The following blog summarises the strategic approach to combat termites in France. As a Building Surveyor in France we adopt this approach when undertaking surveys. Termites are small insects that feed upon the cellulose of wood. There are 7 species found in France, most prominently in the South West albeit they are expanding info further areas as the climate warms. They live in sophisticated colonies organised into various specialist teams that gives them the ability to destroy timber structures with alarming speed and efficiency. Furthermore, because they devour the timber from within the timber structure, their presence and destructive work may go unnoticed for years. Timber beams may look sound, but have been hollowed out by the termites. This results in weakening the timber or total structural failure.

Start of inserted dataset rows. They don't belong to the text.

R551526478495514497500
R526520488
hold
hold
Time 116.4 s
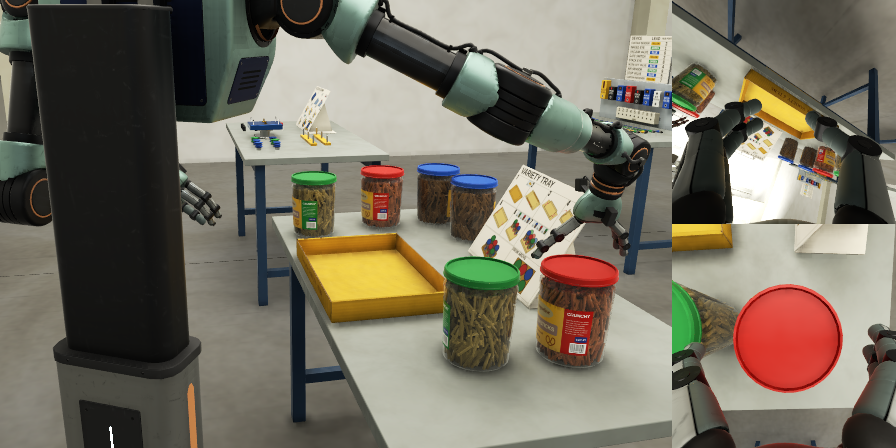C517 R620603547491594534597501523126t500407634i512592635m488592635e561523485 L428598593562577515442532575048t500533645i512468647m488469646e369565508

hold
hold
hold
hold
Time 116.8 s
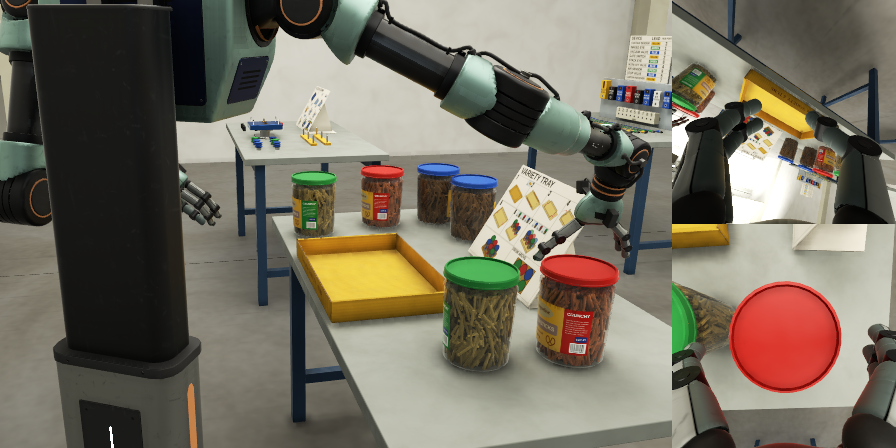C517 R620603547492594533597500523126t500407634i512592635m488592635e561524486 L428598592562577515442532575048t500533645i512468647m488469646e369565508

Termites are therefore of concern to both homeowners and the French authorities. The law in France requires that when selling a house the vendor is required to commission a report within the DDT that confirms the presence / absence of termites. The report is valid for a period of 6 months and is not qualified to comment on the structure of the house nor the specific consequences of infestation to the particular elements of the building structure.
The modern approach to address infestations includes replacement of damaged wood the application of chemicals to the deter future attack. However, much of the infestation will be in the timber favoured by the termites, buried deep behind masonry and therefore inaccessible to treatment. Accordingly remediation can be very costly and disruptive.

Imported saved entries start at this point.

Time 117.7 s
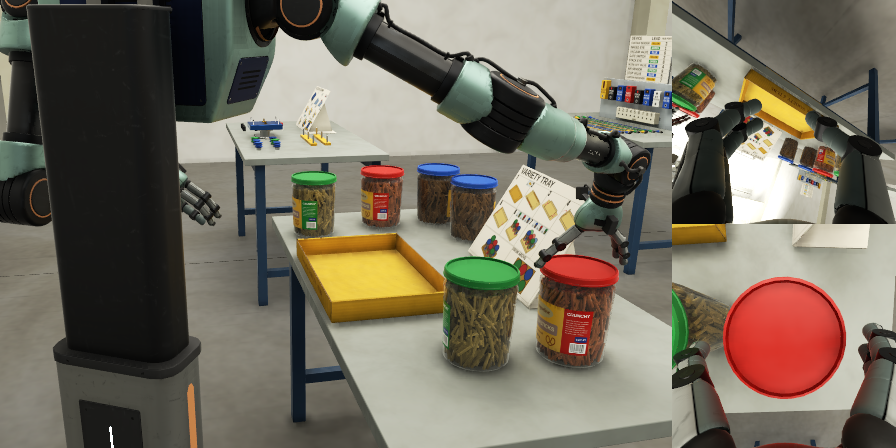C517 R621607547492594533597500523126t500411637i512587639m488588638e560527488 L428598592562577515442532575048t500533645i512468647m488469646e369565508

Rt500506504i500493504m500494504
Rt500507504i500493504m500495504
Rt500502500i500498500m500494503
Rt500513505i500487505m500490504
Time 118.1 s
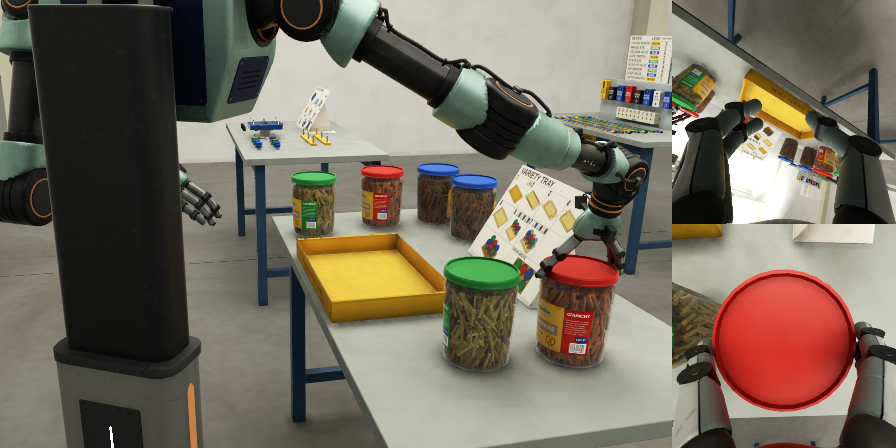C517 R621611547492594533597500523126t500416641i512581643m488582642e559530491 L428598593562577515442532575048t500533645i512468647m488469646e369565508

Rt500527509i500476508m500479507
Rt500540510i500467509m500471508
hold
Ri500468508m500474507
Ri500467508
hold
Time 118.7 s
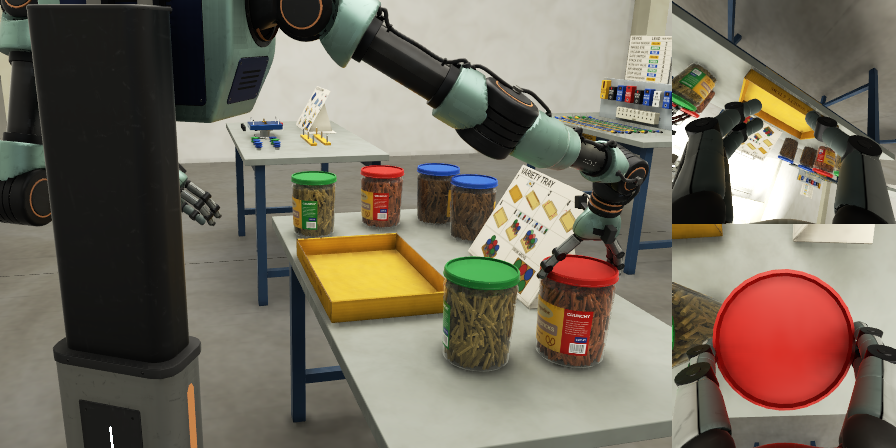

As a Building Surveyor in France we provide advice to adopt a strategic approach to combat termites and importantly provide enhanced defence against future infestation. To better understand the approach, it is important to firstly understand the environment required by termites. Subterranean termites require a damp environment in which to live and avoid sunlight. They build mud tubes to allow them to travel over dry structures and remain concealed from bright light. Accordingly a key to providing a less attractive environment to termites is the removal of damp to the structure and timber within the building. This is normally undertaken by a combination of addressing faults to roofs, gutters, drainage etc in addition to ensuring adequate ventilation to floor voids, roof voids etc. It is important that humid air from within the living areas of the house is ventilated out of the house and not into the roof void. Removal of shrubs and debris etc around the base of the house will also reduce shading and allow for easier inspection and observation of any termite evidence.
‘Dry wood’ termites nest above ground and don’t require contact with the ground. Like any organism, even ‘dry wood’ termites require some moisture to live that they derive from the wood.
As a Building Surveyor in France, we undertake detailed Property Survey inspections in accordance with RICS training and standards. This includes damp meter readings to timber and masonry. The Survey Report is forward looking, providing recommendations as to how to maintain and ventilate the property so as to keep the structure dry. This in turn will draw moisture away from timber imbedded within stone walls etc. The Survey also includes outbuildings and the general garden / grounds surrounding the house. Specific recommendations are made as to the type of plants / shrubs and flower bed design that should be adopted in the area surrounding the house so as to provide a hostile environment for termites. This is a critical element of the overall measures to be adopted to enhance defence to combat termite infestation. The vendor’s DDT report is valid for 6 months and is understandably caveated by the fact that the inspection cannot assess timber that is inaccessible, including that concealed behind masonry. The principles of our Report recommendations are valid for decades, and include recommendations for the drying of even the concealed timber.